超絶変態ジャズマニア『デューク・M』の独断と偏見と毒舌のアドリブ帖です。縦横無尽、天衣無縫、支離滅裂な展開です。

煙草燻らすモニカ・ルイスは何想ふ

2013-10-27 08:53:27 | Weblog
 つい見とれてしまうレコード・ジャケットがある。どうせヌードだろう、と笑われそうだが、それは妄想逞しい若い頃の話であって、最近は非現実的なことを思い描く妄想よりも現実的な想像に思いをめぐらす。特に数々のカバーデザインを手がけたグラフィック・アーティストのバート・ゴールドブラットのジャケットは、手にするだけでイメージが膨らむ。ときにそれは音が聴こえてきそうだという音楽的内容を超えるドラマも秘められている。

 その唇から出る言葉は愛なのか別れなのか、それとも?唇だけのカーメン・マクレイや、マイクを背に顔を手で覆っているクリス・コナーには肩をそっとおさえるだけでいい、等とゴールドブラットのジャケットを並べるだけでちょっとした愛の美術館が出来そうだ。そしてこのモニカ・ルイスも外せない。美女だからこそこの少女のような姿も絵になり、大人の女だからこそ燻らす煙も動くアクセサリーになる。そして・・・これから先はモニカと二人だけのドラマがどんどん広がるのだ。チャールトン・ヘストン主演の「大地震」や、「エアポート'77 バミューダからの脱出」といった映画で知られる女優だが歌もいい。

 「フールズ・ラッシュ・イン」は、1955年から56年にかけて録音されたアルバムで、ジャック・ケリーのオーケストラをバックに伸び伸びと歌っている。タイトル曲は「恋は愚かというけれど」という邦題でお馴染みの曲で、シナトラの重要なレパートリーのひとつだ。女優らしくドラマティックな展開で、メロディ・メーカーであるジョニー・マーサーの魅力にも改めて感心する歌唱である。声はときに優しく包み込むような母親のようであり、またチャーミングな恋人を思わせ、そして可愛らしい愛娘と重ねたくなるように曲によって変化を付けているのは見事だ。この時代の多くのシンガーのなかでも特にGIに人気があったのはこの郷愁を誘う声なのかもしれない。

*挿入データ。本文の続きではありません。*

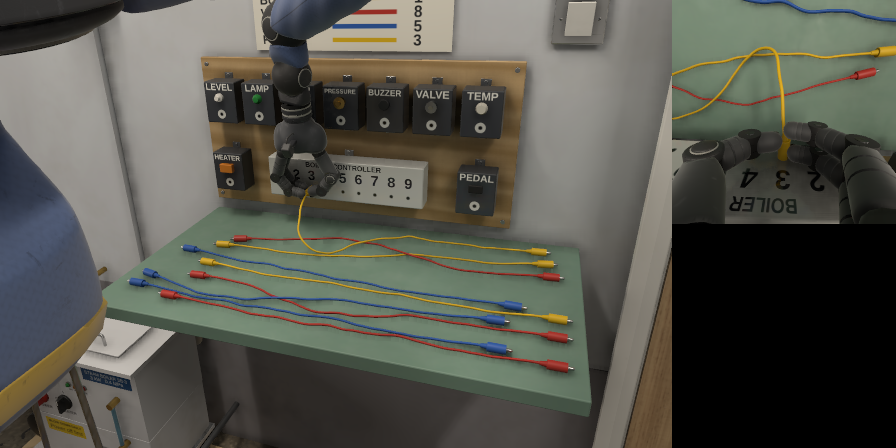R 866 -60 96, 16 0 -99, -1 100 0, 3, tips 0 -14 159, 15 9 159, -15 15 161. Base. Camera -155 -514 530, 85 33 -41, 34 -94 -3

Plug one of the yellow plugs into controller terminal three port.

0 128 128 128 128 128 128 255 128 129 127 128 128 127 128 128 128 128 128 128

 昨今「ジャケ買い」というジャンルが確立されていて、中古レコード店によってはそのコーナーもあるという。「ジャケ買い」というのは音楽の内容は度外視で、ジャケットに惹かれて買うことだ。店主も心得たもので二度見するようなものばかりを揃えている。もしこのエサ箱があれば覘いてほしい。ジャケットの片隅に小さく「Burt Goldblatt」と名前が入ったレコードがあるはずだ。ジャケ買いしても内容に外れはない。